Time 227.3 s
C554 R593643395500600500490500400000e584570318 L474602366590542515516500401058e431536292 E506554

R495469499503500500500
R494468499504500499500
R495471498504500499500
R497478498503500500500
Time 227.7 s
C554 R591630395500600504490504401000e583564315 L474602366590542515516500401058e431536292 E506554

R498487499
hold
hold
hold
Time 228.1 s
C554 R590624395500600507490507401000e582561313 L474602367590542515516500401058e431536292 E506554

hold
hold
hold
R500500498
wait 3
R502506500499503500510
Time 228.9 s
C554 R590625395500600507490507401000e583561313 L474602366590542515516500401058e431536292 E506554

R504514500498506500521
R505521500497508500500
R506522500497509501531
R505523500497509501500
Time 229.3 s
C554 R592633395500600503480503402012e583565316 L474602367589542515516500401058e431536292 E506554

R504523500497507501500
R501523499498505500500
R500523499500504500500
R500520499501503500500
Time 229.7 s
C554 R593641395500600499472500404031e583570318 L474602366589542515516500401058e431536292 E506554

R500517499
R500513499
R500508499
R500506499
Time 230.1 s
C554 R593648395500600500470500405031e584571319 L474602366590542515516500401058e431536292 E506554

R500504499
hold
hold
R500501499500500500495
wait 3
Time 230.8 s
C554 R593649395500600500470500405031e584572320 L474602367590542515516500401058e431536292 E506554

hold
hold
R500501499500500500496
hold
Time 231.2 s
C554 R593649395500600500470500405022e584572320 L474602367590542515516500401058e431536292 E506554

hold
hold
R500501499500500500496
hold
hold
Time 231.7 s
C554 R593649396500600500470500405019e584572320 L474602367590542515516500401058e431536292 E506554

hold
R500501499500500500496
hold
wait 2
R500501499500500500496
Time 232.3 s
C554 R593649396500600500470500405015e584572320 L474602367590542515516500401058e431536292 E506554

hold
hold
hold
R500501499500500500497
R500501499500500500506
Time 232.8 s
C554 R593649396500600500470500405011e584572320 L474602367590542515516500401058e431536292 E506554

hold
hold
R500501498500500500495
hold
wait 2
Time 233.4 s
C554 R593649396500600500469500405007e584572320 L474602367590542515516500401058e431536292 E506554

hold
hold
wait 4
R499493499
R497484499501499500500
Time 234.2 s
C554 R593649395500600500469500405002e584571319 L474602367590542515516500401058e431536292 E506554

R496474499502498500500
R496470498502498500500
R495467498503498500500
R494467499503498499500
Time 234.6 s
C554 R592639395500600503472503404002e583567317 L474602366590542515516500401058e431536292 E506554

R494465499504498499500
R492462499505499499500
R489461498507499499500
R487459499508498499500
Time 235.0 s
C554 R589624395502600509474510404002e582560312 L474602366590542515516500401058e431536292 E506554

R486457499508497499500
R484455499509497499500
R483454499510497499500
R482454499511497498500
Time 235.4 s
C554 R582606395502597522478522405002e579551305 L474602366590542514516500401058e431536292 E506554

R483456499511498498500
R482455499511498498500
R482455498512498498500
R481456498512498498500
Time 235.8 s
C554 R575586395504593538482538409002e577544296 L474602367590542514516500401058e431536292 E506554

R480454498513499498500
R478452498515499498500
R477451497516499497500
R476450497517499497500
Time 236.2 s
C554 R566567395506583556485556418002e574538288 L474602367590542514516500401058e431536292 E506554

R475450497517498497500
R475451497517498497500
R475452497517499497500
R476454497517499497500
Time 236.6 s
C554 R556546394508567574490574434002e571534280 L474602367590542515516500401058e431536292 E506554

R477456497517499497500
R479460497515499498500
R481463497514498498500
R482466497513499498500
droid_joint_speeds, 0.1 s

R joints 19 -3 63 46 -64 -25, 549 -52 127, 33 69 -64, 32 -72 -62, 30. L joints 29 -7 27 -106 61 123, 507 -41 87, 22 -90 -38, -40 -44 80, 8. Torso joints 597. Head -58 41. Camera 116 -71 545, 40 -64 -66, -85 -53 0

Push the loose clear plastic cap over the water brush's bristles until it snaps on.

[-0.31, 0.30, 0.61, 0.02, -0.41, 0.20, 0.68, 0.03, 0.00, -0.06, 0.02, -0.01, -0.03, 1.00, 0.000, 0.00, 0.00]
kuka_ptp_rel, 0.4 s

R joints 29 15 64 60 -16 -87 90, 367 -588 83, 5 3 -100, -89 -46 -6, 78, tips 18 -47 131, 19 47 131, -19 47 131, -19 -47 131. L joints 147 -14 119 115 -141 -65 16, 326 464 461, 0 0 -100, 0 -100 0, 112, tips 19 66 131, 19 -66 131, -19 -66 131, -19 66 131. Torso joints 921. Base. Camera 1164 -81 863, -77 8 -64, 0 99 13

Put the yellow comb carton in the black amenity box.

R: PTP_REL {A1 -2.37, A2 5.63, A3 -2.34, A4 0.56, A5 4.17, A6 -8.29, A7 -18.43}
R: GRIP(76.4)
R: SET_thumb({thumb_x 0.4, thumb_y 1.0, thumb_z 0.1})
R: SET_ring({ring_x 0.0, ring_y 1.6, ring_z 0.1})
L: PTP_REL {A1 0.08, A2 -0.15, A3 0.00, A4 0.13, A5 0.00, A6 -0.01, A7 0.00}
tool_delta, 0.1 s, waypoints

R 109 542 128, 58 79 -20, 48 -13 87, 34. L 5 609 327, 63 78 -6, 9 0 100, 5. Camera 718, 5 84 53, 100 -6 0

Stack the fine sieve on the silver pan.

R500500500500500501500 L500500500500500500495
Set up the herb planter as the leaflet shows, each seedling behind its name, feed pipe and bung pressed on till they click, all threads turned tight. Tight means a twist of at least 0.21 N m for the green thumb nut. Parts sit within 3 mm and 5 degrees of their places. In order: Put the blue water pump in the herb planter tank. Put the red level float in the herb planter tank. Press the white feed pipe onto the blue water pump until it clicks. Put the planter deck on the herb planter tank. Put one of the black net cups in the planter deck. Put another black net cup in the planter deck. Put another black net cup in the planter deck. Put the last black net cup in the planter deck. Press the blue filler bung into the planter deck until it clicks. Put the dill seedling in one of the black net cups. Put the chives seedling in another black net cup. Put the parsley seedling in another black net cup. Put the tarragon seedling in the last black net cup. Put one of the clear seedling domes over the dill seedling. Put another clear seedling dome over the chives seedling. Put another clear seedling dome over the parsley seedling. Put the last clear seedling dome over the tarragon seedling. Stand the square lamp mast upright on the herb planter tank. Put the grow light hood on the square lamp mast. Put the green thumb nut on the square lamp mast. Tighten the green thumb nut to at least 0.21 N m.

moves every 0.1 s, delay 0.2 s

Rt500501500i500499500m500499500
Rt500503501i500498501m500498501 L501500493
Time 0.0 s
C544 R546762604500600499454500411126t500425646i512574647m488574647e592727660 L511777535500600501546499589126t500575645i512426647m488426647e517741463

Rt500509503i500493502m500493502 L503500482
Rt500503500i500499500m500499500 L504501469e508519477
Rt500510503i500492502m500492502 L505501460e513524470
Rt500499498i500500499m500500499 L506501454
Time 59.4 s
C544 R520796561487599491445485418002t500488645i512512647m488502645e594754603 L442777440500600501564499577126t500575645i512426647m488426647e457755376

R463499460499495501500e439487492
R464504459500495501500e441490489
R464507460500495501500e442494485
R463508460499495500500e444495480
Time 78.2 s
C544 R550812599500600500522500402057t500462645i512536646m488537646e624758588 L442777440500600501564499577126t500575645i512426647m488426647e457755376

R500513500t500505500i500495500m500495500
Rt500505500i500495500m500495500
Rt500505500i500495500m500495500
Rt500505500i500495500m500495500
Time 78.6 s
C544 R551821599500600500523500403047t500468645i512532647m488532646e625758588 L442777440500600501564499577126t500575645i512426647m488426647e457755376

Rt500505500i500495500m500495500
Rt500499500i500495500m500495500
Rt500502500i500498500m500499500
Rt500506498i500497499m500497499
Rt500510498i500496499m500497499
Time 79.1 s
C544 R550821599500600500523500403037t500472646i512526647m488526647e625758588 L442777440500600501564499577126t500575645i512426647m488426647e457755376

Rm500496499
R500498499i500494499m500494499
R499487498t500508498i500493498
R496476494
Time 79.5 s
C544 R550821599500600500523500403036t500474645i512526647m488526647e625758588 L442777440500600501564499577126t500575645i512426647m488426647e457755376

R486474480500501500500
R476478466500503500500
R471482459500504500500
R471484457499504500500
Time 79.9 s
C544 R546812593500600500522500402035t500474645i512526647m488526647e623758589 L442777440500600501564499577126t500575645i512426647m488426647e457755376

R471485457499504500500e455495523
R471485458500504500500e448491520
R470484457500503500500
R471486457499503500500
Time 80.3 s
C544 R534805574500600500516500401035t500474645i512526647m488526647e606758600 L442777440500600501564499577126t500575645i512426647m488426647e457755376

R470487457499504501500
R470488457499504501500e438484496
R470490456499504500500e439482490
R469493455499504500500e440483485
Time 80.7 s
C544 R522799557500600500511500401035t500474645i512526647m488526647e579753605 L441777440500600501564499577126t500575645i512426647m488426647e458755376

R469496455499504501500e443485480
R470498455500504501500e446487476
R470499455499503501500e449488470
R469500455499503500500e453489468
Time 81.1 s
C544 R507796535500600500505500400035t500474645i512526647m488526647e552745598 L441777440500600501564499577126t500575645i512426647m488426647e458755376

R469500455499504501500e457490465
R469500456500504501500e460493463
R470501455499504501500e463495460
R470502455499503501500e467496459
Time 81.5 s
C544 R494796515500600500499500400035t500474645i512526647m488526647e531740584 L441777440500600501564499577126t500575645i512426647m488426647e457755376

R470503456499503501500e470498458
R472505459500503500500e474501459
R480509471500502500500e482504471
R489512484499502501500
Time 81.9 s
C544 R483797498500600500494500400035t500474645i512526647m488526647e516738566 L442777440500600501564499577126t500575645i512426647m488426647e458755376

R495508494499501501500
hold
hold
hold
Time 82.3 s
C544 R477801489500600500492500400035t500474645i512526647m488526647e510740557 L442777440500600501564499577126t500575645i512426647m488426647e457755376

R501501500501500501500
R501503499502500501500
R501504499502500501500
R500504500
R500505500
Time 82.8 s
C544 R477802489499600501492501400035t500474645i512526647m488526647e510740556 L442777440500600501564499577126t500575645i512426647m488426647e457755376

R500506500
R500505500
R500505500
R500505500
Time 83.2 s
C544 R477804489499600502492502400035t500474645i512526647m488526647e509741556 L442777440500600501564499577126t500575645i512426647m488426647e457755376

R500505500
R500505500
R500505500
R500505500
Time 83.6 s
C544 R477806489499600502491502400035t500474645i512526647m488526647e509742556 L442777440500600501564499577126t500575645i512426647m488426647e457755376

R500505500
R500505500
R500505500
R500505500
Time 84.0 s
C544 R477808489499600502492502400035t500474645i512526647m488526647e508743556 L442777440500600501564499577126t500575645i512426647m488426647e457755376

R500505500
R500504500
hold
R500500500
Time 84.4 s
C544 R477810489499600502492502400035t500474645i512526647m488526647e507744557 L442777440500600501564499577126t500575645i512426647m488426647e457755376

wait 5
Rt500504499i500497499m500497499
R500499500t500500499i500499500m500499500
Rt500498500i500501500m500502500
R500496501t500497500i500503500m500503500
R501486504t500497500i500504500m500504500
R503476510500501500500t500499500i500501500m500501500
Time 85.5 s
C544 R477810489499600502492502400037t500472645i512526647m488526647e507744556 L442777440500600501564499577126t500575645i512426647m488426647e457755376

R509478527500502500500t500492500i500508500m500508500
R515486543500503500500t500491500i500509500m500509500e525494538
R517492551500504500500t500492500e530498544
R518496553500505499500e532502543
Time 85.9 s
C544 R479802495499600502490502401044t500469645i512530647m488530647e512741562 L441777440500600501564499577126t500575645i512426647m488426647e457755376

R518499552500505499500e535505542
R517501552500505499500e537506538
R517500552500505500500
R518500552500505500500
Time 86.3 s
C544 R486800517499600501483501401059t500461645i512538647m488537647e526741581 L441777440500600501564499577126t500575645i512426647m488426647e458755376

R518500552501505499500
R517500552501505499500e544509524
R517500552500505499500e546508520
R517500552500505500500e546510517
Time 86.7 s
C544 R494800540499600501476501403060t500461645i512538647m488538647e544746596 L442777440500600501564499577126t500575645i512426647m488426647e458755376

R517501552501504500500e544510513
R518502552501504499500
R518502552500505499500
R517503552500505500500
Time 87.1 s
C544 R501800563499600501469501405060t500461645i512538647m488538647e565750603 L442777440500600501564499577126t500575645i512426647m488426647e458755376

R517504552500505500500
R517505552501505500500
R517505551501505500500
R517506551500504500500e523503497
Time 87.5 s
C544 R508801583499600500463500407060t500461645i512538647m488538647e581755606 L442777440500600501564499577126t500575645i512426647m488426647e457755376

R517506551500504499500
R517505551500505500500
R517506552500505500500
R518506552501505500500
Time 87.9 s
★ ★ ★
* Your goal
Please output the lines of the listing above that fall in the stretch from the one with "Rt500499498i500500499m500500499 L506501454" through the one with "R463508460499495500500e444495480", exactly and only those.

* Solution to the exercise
Rt500499498i500500499m500500499 L506501454
Time 59.4 s
C544 R520796561487599491445485418002t500488645i512512647m488502645e594754603 L442777440500600501564499577126t500575645i512426647m488426647e457755376

R463499460499495501500e439487492
R464504459500495501500e441490489
R464507460500495501500e442494485
R463508460499495500500e444495480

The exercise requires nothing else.